The U.S. Senate voted unanimously Sunday to extend the Great Lakes Restoration Initiative, as the House did earlier this year. The bill, which requires President Donald Trump‘s signature to take effect, calls for gradually boosting the program’s annual funding from $300 million to $475 million by 2026.

The measure doesn’t guarantee the money, which lawmakers will need to provide in annual spending bills. But authorizing the program for multiple years is an important step.

“Over the past decade, the Great Lakes Restoration Initiative has been producing results for communities across the region, but serious threats remain,” Laura Rubin, director of Healing Our Waters-Great Lakes Coalition, said Monday. “This bill recognizes the work we have left to do, and allows Congress to boost funding to tackle these threats before they get worse and more expensive to solve.”

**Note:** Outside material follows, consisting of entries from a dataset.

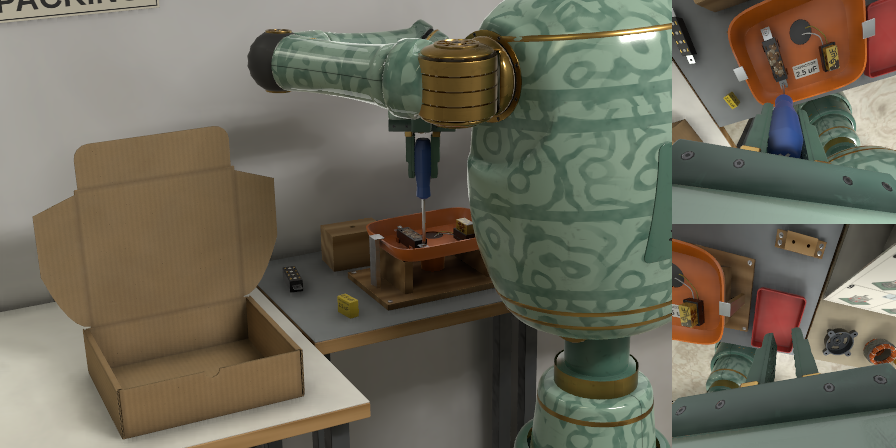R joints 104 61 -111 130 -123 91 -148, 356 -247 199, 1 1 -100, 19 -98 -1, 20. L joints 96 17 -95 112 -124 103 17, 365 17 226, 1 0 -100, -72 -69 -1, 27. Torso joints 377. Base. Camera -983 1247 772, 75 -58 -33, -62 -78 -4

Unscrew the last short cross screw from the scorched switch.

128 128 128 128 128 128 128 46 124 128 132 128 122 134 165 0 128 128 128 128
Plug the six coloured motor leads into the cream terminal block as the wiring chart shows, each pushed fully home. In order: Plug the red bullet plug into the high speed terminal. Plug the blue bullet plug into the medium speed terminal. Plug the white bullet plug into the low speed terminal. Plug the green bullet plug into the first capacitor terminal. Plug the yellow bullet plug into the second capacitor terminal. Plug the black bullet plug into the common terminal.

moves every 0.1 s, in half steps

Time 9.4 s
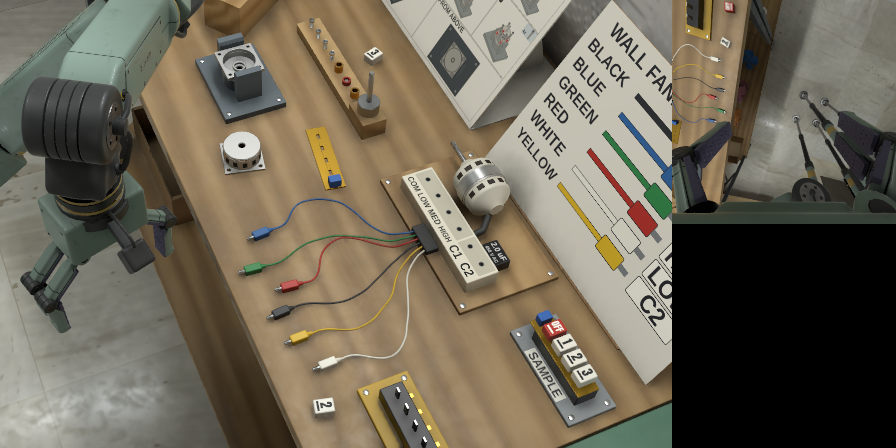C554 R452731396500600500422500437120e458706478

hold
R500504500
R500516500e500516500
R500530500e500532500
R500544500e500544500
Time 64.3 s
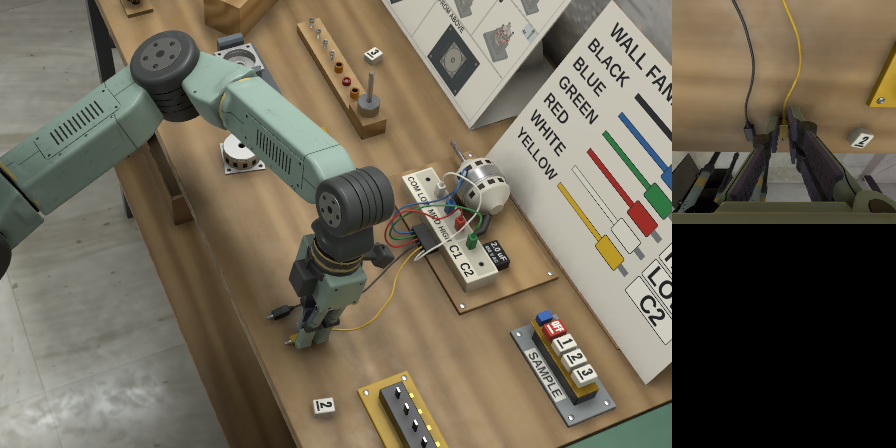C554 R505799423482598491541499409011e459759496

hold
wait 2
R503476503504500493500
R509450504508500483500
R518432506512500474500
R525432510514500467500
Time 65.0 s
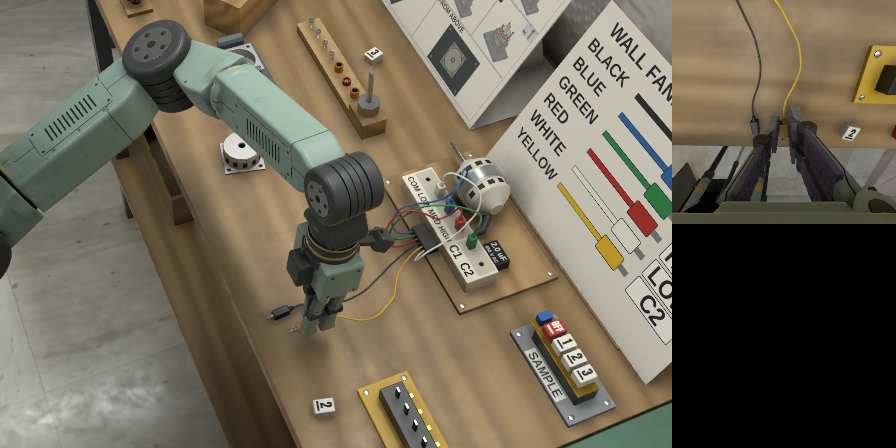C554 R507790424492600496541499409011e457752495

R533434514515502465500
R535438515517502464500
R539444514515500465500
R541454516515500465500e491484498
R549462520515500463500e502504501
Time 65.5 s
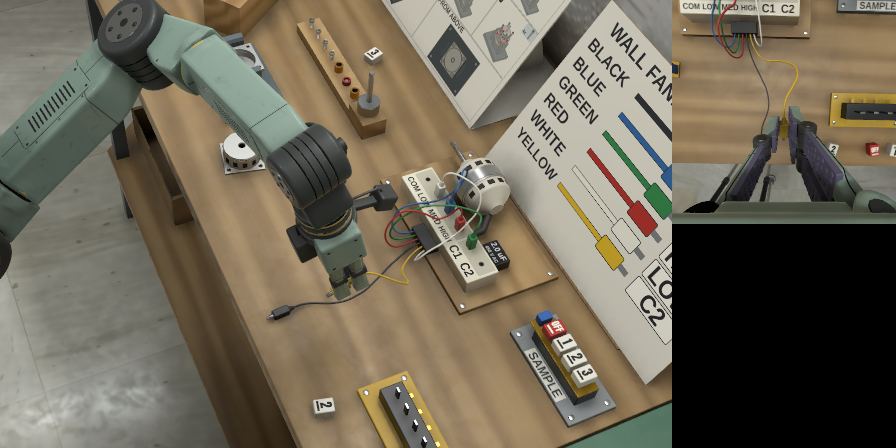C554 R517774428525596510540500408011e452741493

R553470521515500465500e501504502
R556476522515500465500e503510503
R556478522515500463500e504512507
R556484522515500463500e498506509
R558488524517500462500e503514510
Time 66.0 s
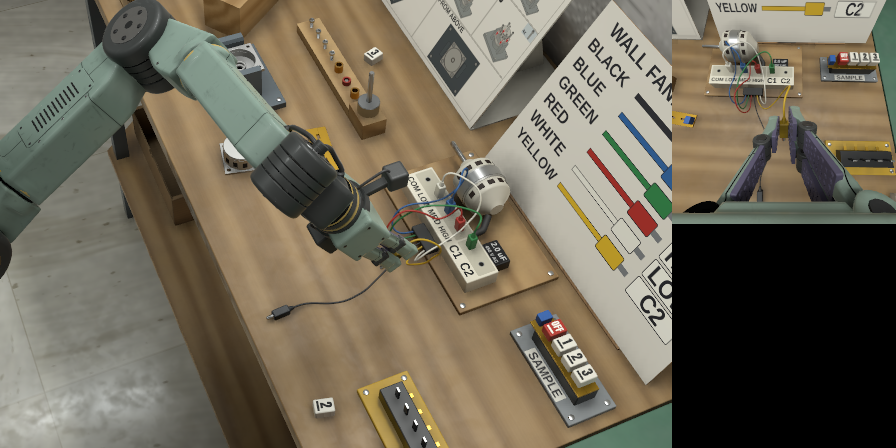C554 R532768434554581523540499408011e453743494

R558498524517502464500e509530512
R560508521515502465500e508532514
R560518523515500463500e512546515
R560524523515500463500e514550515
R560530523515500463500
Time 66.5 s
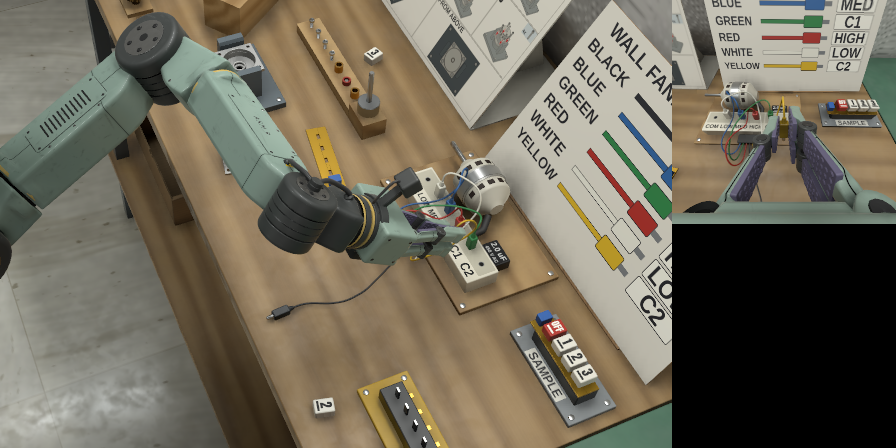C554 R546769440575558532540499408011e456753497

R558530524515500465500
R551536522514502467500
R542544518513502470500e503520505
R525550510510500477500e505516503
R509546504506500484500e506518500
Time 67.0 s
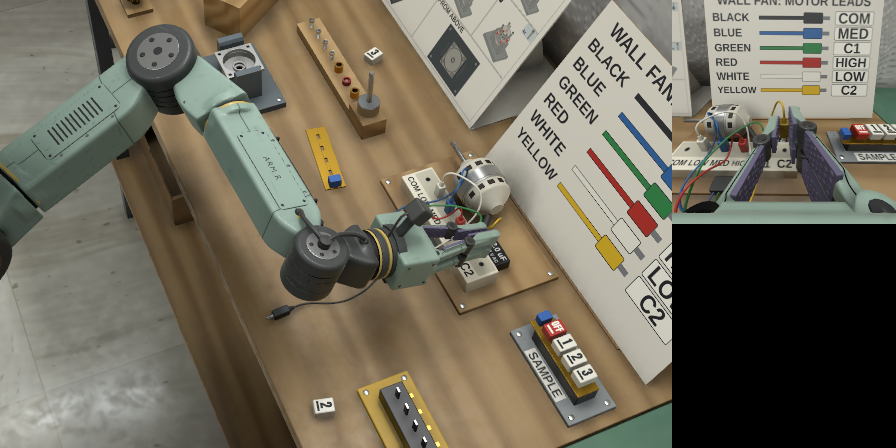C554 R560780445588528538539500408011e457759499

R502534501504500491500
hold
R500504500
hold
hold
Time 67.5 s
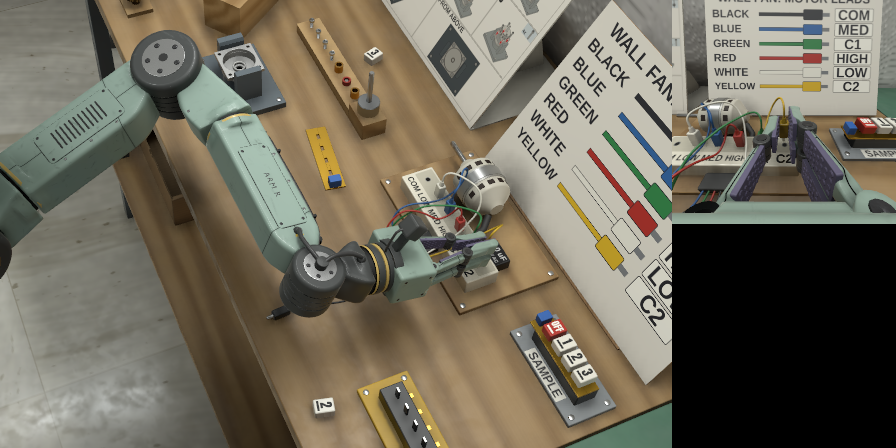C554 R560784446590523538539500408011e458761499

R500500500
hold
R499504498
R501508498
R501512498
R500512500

The program, conceived during the presidency of George W. Bush and given its first significant funding under Barack Obama, has drawn bipartisan backing from elected officials in the eight-state Great Lakes region.

Sen. Debbie Stabenow, a Michigan Democrat and co-chair of the Senate Great Lakes Task Force, described it as “a major success story that has been critical to addressing the threats that face our beloved Great Lakes.”

It has supported nearly 5,500 projects targeting some of the most longstanding ecological problems plaguing the lakes: toxic industrial pollution in harbors and tributary rivers; invasive species such as zebra and quagga mussels; harmful algae caused by farm runoff and sewage overflows; and loss of wetlands and other wildlife habitats.

Another priority has been developing technologies and monitoring waterways to prevent invasive Asian carp, a threat to native fish species, from becoming established in the lakes.

The projects have taken place in Illinois, Indiana, Michigan, Minnesota, New York, Ohio, Pennsylvania and Wisconsin. Many have drawn matching funds from local governments, indigenous tribes and nonprofit groups.

The U.S. Environmental Protection Agency, which oversees the program, has pledged more reporting on how well it’s meeting long-term goals. EPA also is encouraging projects that can withstand stresses such as climate and ecological change, as well as population growth.

The program’s renewal offers opportunities for a stepped-up focus on communities of color and low-income areas, which the incoming administration of President-elect Joe Biden is pledging to make a priority, said Jordan Lubetkin, spokesman for Healing Our Waters coalition.

“The country’s having a conversation around race relations and equity issues,” he said. “In the environmental space, we can talk about how to do our part.”